Schematical overview of the signaling pathway mediated by OA1. Endogenous OA1 resides on the membrane of late endosomes/lysosomes and melanosomes, where it could function as a “sensor” of melanosome maturation and be activated by molecules belonging to the melanin biosynthetic pathway, possibly L-DOPA. It appears coupled to Gi proteins, through which it regulates proper biogenesis of melanosomes and restrains their transport toward the cell periphery by still unknown effectors. While a role in melanosome biogenesis and transport is supported by numerous lines of evidence, it is unclear whether the lysosomal localization of endogenous OA1 in melanocytes has a functional or downregulation role.
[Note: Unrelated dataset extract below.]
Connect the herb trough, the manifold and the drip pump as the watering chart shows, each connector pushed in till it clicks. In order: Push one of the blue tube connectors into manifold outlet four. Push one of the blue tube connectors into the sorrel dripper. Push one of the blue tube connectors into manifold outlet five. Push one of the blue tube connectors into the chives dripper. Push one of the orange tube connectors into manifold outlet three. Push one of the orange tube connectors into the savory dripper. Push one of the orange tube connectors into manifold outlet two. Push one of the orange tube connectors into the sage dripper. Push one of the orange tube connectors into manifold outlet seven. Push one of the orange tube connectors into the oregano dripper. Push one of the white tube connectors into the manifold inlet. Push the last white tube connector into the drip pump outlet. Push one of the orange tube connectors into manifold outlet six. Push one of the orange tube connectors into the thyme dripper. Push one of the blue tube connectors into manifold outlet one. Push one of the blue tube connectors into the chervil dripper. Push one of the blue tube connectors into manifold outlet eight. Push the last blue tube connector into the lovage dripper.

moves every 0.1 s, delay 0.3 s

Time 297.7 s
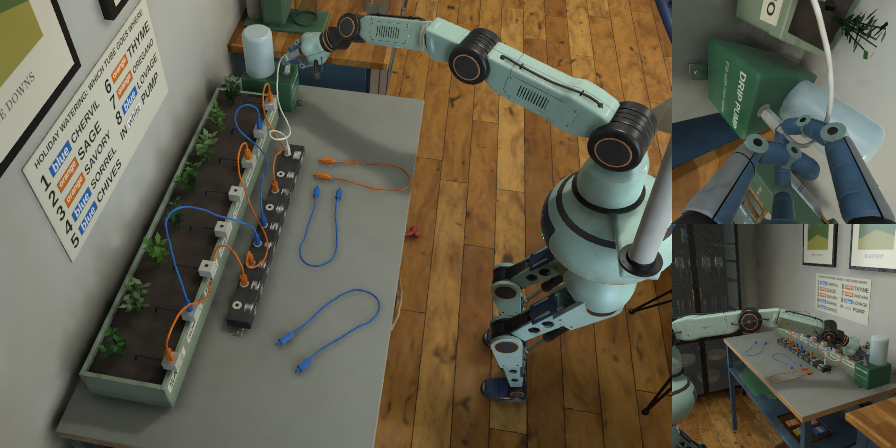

In addition, a minor fraction of endogenous OA1 might travel to the cell surface of RPE cells, where it could become activated by L-DOPA and in turn trigger a Gq-mediated signaling pathway eventually leading to the secretion of neurotrophic factors. In contrast, exogenous OA1 overexpressed in non-melanocytic cells can be substantially missorted to the plasma membrane, downregulated by arrestins and coupled to Gq proteins, leading to phospholipase C activation and inositol phosphate or intracellular calcium increase (not shown). PM, plasma membrane; EE, early endosomes; LE, late endosomes; MVB, multivesicular bodies.